7.17.11 failed backwards compatibility for 5.5.3

[sj-ganwh]

What kind an issue is this?

• [x] Bug report. If you’ve found a bug, please provide a code snippet or test to reproduce it below.
  The easier it is to track down the bug, the faster it is solved.
• [ ] Feature Request. Start by telling us what problem you’re trying to solve.
  Often a solution already exists! Don’t send pull requests to implement new features without first getting our support.
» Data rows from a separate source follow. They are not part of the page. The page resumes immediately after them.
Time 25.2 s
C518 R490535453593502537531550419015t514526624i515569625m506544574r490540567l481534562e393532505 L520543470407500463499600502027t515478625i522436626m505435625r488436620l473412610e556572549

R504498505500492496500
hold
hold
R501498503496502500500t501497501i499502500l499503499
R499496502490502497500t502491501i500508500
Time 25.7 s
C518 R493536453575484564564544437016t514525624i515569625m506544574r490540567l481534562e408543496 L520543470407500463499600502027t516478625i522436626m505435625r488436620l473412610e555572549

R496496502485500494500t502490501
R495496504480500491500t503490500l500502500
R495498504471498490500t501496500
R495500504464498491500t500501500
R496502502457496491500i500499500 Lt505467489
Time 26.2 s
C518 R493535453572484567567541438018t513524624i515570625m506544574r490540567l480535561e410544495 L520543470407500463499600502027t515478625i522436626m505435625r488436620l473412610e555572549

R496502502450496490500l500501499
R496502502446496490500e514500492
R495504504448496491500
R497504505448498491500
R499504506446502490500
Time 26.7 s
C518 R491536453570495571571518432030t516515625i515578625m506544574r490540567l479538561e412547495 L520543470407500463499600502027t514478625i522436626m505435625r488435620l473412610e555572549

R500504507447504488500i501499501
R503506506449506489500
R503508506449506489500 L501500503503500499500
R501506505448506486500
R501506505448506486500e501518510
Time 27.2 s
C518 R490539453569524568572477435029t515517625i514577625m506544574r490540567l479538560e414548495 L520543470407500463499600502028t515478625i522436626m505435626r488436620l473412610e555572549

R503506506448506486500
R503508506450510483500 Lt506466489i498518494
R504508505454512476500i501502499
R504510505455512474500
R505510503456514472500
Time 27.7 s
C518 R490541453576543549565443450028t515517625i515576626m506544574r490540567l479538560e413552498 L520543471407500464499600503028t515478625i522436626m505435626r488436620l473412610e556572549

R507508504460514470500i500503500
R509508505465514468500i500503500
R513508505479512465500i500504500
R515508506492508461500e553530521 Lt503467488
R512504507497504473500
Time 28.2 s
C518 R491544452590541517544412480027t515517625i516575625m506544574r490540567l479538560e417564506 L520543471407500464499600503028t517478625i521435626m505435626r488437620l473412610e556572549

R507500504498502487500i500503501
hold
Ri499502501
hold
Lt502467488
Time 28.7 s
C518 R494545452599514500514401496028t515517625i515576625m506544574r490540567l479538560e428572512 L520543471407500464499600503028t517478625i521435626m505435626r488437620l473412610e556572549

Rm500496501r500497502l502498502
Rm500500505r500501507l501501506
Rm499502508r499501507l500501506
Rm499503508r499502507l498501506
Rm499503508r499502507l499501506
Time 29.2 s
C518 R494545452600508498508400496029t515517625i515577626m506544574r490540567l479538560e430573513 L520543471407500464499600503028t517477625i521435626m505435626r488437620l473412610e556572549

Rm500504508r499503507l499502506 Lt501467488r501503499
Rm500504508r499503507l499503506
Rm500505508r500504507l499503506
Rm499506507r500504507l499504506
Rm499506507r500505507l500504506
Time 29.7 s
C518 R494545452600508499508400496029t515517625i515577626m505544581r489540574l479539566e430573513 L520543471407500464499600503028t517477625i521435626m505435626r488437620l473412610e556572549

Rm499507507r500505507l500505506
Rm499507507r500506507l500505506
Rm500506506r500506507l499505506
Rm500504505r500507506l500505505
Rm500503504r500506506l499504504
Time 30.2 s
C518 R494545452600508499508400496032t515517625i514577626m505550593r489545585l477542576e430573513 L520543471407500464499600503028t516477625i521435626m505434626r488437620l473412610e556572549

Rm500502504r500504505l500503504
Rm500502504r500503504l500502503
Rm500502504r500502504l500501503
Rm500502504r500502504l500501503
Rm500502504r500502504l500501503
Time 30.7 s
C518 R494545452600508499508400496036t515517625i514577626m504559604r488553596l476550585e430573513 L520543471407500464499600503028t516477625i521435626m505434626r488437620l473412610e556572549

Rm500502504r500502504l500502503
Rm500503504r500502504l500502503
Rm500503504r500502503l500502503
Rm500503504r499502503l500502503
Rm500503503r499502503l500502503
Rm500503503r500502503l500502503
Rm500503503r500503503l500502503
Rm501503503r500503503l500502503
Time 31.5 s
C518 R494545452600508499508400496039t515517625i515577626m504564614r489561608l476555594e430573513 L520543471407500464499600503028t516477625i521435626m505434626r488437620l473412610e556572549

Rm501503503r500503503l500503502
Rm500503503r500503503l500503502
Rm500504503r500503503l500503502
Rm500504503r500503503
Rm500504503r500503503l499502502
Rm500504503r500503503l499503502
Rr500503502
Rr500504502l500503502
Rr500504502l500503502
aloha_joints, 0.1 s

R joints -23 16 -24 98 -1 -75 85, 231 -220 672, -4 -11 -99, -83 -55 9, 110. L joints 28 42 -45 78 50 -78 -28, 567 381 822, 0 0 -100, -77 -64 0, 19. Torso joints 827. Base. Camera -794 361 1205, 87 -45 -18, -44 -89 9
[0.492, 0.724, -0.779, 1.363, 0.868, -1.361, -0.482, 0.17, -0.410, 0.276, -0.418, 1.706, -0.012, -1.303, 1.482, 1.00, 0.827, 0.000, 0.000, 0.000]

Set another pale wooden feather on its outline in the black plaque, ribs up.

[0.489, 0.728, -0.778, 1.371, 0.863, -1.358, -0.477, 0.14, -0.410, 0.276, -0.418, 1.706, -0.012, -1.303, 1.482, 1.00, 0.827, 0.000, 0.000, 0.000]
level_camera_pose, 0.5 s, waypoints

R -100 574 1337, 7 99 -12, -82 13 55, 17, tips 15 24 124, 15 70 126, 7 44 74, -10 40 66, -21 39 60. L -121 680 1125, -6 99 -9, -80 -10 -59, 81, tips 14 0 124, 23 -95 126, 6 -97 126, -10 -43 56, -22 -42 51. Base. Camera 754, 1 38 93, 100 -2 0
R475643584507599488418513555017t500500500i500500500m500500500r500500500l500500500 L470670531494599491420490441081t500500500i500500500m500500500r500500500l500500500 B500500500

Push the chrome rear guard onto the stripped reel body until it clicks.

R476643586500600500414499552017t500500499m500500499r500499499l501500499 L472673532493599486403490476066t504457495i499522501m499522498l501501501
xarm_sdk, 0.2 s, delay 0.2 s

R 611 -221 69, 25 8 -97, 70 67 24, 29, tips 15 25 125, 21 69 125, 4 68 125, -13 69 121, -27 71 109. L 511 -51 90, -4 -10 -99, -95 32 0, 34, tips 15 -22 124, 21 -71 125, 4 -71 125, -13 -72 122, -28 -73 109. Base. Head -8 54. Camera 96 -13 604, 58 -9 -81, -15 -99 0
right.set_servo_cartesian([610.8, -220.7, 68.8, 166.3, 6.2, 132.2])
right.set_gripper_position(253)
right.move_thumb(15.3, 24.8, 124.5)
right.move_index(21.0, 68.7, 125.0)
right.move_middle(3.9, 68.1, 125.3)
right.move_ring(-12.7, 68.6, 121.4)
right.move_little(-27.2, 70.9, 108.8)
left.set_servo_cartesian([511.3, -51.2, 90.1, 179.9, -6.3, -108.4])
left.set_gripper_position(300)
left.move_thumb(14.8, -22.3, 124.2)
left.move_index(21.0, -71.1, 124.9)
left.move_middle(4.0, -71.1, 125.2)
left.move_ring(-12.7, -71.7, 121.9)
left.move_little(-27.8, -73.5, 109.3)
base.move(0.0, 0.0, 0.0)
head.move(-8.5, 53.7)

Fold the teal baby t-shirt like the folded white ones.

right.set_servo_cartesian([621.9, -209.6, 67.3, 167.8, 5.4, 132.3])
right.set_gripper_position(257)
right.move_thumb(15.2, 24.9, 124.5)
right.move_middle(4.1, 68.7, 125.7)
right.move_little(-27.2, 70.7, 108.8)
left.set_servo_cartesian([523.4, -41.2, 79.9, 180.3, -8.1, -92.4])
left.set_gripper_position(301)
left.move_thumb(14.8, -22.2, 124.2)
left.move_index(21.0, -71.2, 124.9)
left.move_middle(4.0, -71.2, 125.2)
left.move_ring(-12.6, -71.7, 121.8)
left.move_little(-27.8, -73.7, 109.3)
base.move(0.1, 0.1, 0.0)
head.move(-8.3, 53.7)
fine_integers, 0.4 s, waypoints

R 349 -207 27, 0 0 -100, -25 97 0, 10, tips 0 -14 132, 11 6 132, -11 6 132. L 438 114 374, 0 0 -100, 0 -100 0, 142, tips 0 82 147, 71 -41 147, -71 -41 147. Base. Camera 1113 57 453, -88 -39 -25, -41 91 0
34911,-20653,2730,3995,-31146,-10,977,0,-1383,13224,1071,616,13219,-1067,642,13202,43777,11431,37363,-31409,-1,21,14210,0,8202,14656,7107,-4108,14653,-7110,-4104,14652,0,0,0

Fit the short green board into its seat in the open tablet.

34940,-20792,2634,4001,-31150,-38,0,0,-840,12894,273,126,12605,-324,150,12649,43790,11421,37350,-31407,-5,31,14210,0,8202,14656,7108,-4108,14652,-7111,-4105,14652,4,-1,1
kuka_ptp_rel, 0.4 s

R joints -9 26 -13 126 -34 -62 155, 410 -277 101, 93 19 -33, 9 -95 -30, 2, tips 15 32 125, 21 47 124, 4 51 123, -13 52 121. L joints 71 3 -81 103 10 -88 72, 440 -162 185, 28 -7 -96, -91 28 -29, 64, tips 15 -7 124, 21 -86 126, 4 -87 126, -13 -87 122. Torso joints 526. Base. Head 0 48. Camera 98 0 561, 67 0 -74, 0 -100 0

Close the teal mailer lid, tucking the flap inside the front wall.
Sometimes we leave features out on purpose to keep the project small.

Issue description

Due to CVE-2023-46674, we need to update version to Elasticsearch-hadoop >= 7.17.11 or >= 8.9.0. So we plan to update to 7.17.11. According to https://github.com/elastic/elasticsearch-hadoop quote ES-Hadoop 6.x and higher are compatible with Elasticsearch 1.X, 2.X, 5.X, and 6.X, so ES-Hadoop 7.x and higher are compatible with Elasticsearch 1.X, 2.X, 5.X, 6.X and 7.X. But when we replace elasticsearch-hadoop-5.5.3.jar to elasticsearch-hadoop-7.17.11.jar, it fails.

Steps to reproduce

Code:

-- add jar hdfs:///lib/jdbc/elasticsearch-hadoop-5.5.3.jar;
add jar hdfs:///lib/jdbc/elasticsearch-hadoop-7.17.11.jar;

create table default.tmp_es (
    id bigint,
    name string,
    update_time timestamp
)
stored by 'org.elasticsearch.hadoop.hive.EsStorageHandler'
tblproperties (
    "es.nodes"="172.26.1.1:9200",
    "es.net.http.header.Authorization"="Basic xxx",
    "es.nodes.wan.only"="true",
    "es.nodes.discovery"="false",
    "es.http.retries"="10",
    -- index/type
    "es.resource"="tmp_es/doc",
    "es.mapping.id"="id",
    -- dst:src
    "es.mapping.names"="update_time:updateTime"
);

select * from default.tmp_es;

Strack trace:

Failed with exception java.io.IOException:org.elasticsearch.hadoop.EsHadoopIllegalArgumentException: Cannot detect ES version - typically this happens if the network/Elasticsearch cluster is not accessible or when targeting a WAN/Cloud instance without the proper setting 'es.nodes.wan.only'

Version Info

OS: : CentOS 7 JVM : jdk8 Hadoop/Spark: hadoop 2.7 Hive: 2.1.1 ES-Hadoop : 7.17.11 ES : 5.5.3

[sj-ganwh]

Tested, elasticsearch-hadoop-7.1.1.jar is compatible with Elasticsearch 5.5.3.

[sj-ganwh]

CVE-2023-46674 further reading: https://discuss.elastic.co/t/elasticsearch-hadoop-7-17-11-8-9-0-security-update-esa-2023-28/348663

[sj-ganwh]

I changed major.before(EsMajorVersion.V_6_X to major.before(EsMajorVersion.V_5_X in https://github.com/sj-ganwh/elasticsearch-hadoop/commit/52d5505d627b714dd369164382d17eb564b30e63 and rebuild from it and it worked... These are the artifacts: https://github.com/sj-ganwh/elasticsearch-hadoop/actions/runs/8014107473 In my case, I just using Hive external table just to read from ES 5.5.3, this kind of 'force fix' has any side effects?

[jbaiera]

In 7.14 we added a validation check to the library to ensure that ES-Hadoop was contacting an Elasticsearch distribution and not something else during it's setup process. https://github.com/elastic/elasticsearch-hadoop/pull/1696 The header is only present in more recent versions of Elasticsearch. The connector technically could still work for older versions of Elasticsearch but without the header present it will reject connecting further beyond the initial handshake. The header should be present in Elasticsearch before upgrading ES-Hadoop to 7.14.